Quant aux Etats-Unis, ce n'est pas " l'esprit de tolérance " ou la religion des droits de l'homme qui explique leur ouverture au monde, c'est le besoin de main-d'oeuvre. Le prouve toute la politique d'immigration depuis le début du XIXe siècle : la façon dont les candidats à l'immigration étaient accueillis, les restrictions et les discriminations dont ont été victimes les non-WASP. On pourrait citer aussi l'ignoble traitement qu'a subi la population noire.
L'autre mythe, celui d'une Chine à " demi totalitaire " (comment peut-on contrôler une société à moitié totalement ?), n'est pas plus consistant. Certes, la Chine n'a pas la religion des droits de l'homme, mais la situation est néanmoins très différente de celle qui régnait voici une cinquantaine d'années. A côté des dissidents patentés, il existe une multitude de Chinois de toutes conditions qui participent à une pléthore de mouvements sociaux. De plus, il est faux de dire que la liberté de religion n'existe pas, elle est en réalité à peu près totale : on voit même fleurir un peu partout des " églises protestantes ". Tout acte interprété par les autorités comme politique peut être occasion à répression ou à harcèlement. On voit bien comment, à la manière de ce qui se passait en Angleterre, il est moins question ici de croyances que de pouvoir.
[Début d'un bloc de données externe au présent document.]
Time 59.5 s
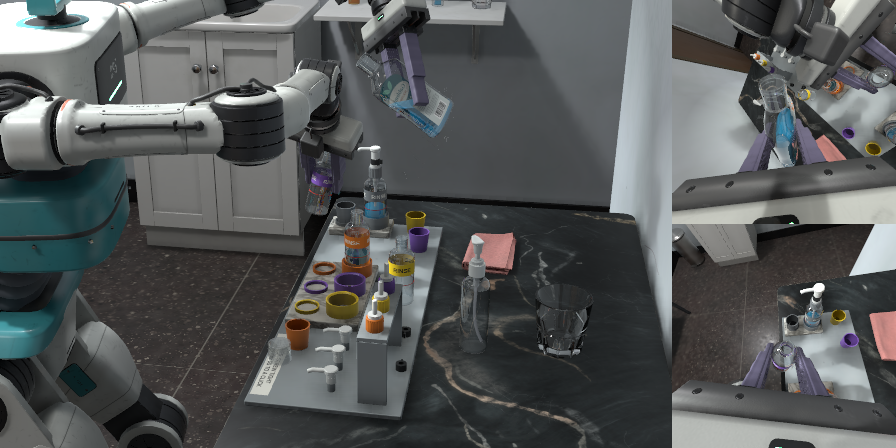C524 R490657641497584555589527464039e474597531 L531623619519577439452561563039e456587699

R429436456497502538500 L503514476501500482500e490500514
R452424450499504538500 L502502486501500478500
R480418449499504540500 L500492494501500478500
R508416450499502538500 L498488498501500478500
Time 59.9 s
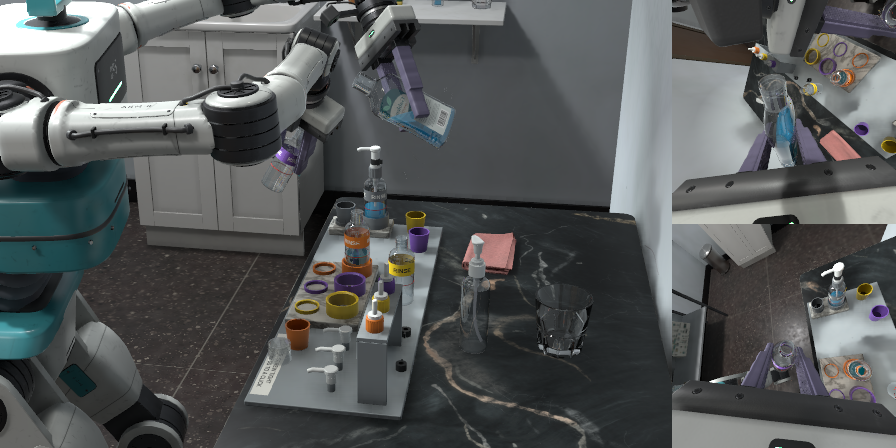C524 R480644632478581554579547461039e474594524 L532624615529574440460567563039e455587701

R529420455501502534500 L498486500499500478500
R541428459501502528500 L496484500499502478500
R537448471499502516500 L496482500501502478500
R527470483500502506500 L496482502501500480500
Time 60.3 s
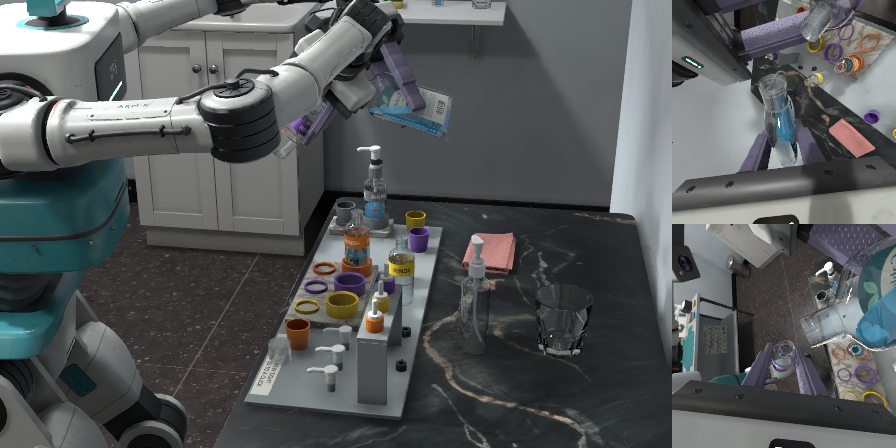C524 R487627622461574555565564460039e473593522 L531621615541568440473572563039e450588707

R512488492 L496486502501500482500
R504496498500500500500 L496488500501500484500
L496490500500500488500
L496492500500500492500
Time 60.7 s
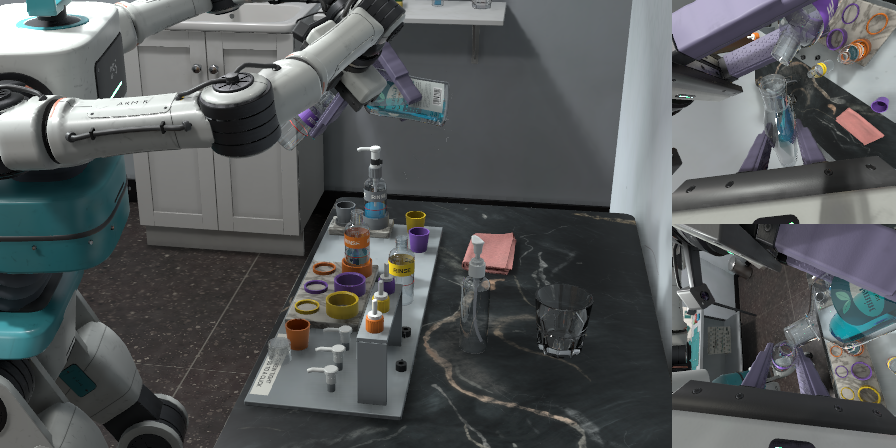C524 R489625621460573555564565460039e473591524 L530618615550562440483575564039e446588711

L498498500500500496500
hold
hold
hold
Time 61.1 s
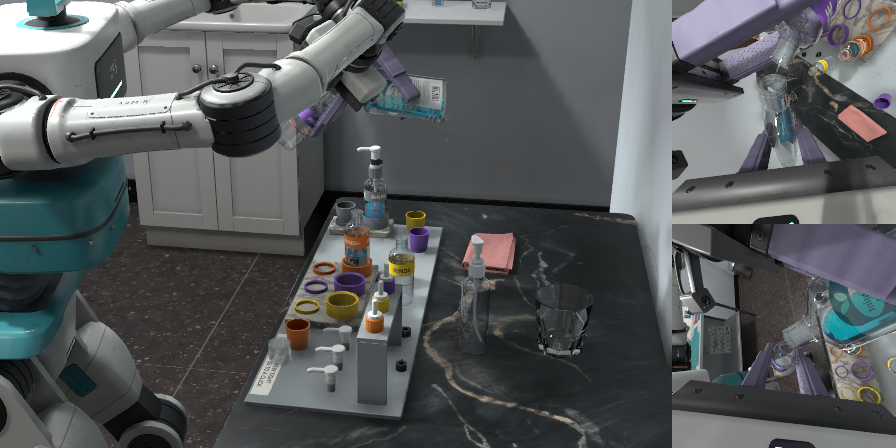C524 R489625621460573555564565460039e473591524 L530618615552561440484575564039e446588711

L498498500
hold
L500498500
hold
Les véritables raisons de la difficulté que rencontre et que rencontrera la Chine à dominer le monde ne sont pas à rechercher dans l'absence d'un " esprit " désincarné mais dans des circonstances historiques particulières.
A peine colonisée pendant un siècle et coupée du monde pendant près de quarante ans, la Chine connaît très mal le monde qu'elle veut dominer. Les dirigeants ne comprennent rien à la technologie du pouvoir démocratique qui permet aux classes dirigeantes de contrôler le peuple au nom de la légitimité populaire. Ils croient que toute forme d'élections sérieuses pourrait sonner le glas de leur domination.
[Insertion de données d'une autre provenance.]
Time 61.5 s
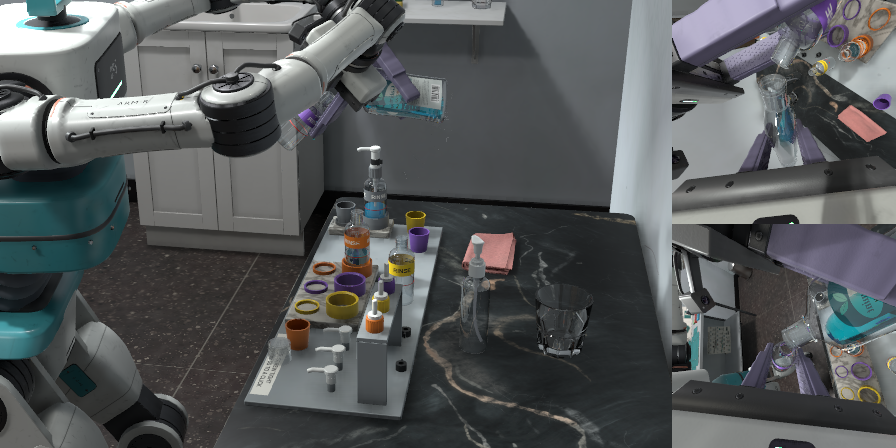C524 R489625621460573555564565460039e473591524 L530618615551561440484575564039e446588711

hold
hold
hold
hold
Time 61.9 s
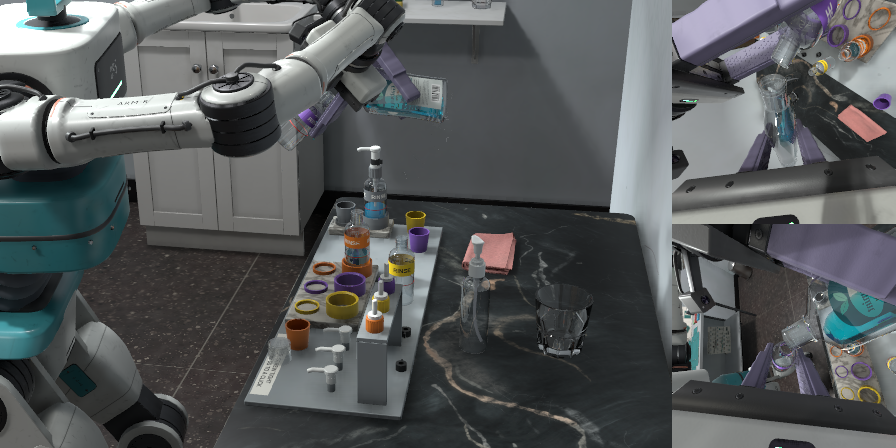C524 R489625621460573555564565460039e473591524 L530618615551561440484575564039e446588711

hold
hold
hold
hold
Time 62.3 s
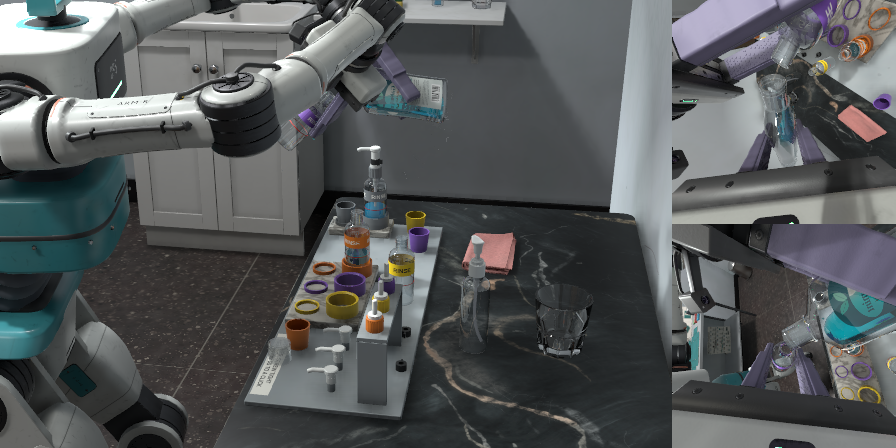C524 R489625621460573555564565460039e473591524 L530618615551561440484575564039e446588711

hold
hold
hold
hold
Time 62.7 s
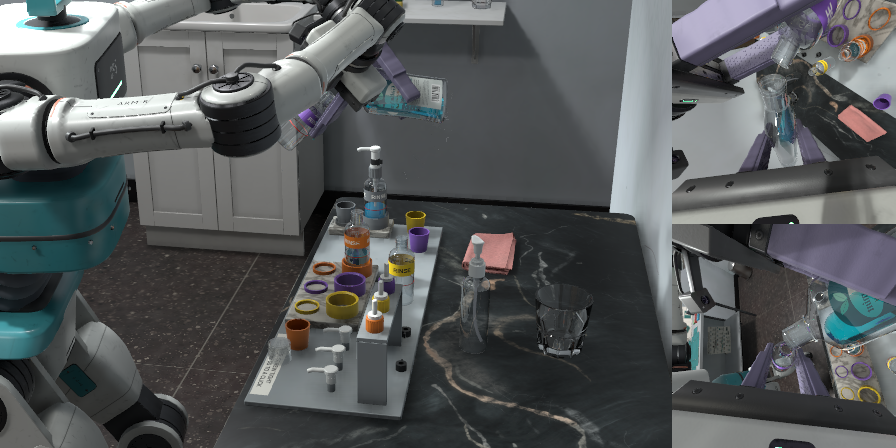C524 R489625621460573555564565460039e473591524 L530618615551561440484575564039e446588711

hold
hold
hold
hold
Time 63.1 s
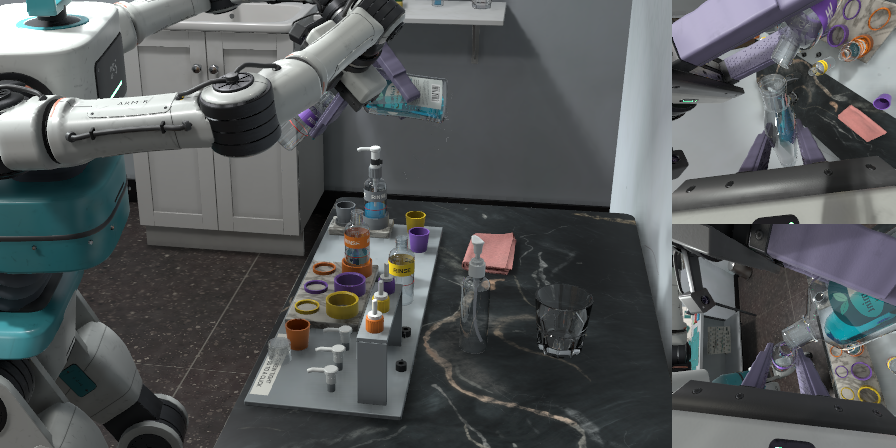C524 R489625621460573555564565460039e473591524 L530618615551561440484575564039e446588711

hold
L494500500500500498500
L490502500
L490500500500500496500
Une bonne partie de la population est elle-même persuadée que les élections " c'est le chaos ". Tout cela repose donc sur une méconnaissance parfois étonnante des réalités étrangères. Les spécialistes des pays occidentaux ont rarement séjourné longuement sur place et la plupart des étudiants chinois qui viennent faire des thèses en France choisissent un sujet portant sur la Chine. La quasi-totalité des sociologues travaille sur la Chine, tandis que les sexagénaires et les quinquagénaires qui gouvernent le pays connaissent mieux l'URSS que le monde " libre ". Dans ce contexte, il n'est pas étonnant que la Chine ne sache pas manipuler les symboles ou maîtriser les relations publiques internationales, et réprime des dissidents qui n'ont pourtant guère d'audience.
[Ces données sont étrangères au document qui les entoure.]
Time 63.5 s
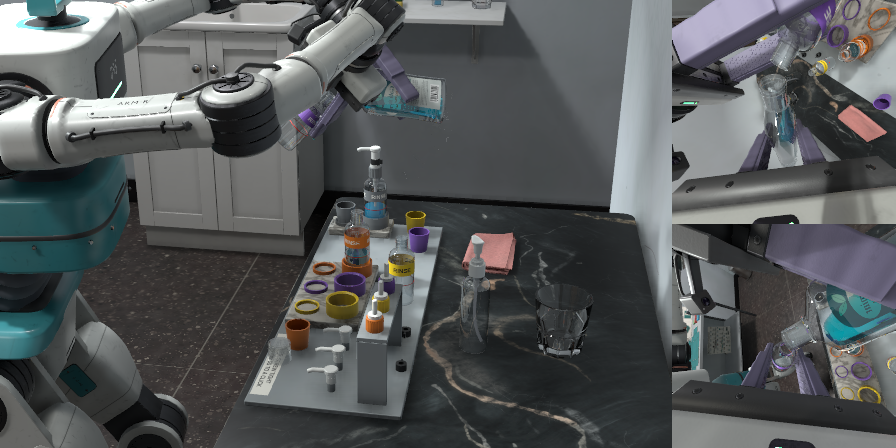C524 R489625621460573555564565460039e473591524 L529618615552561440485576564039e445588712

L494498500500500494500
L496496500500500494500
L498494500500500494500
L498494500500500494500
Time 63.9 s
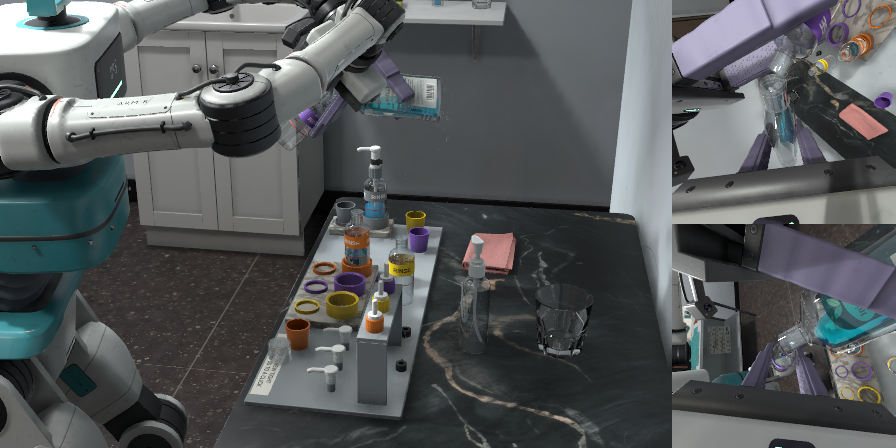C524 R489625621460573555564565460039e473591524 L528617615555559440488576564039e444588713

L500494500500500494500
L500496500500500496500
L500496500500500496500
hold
Cela dit, pourquoi pinailler sur le raisonnement puisque la conclusion est juste ? Parce que, si l'argument métaphysique est remplacé par la trajectoire historique, la prospective est différente. Dans le premier cas, seule l'intervention de la providence pourrait amener la Chine à " se convertir " à la démocratie et aux droits de l'homme. Dans le deuxième cas, la succession de cohortes de jeunes diplômés à l'étranger et l'élévation générale du niveau de connaissance du monde conduiront peut-être à poser la question du " leadership chinois " sous un jour nouveau.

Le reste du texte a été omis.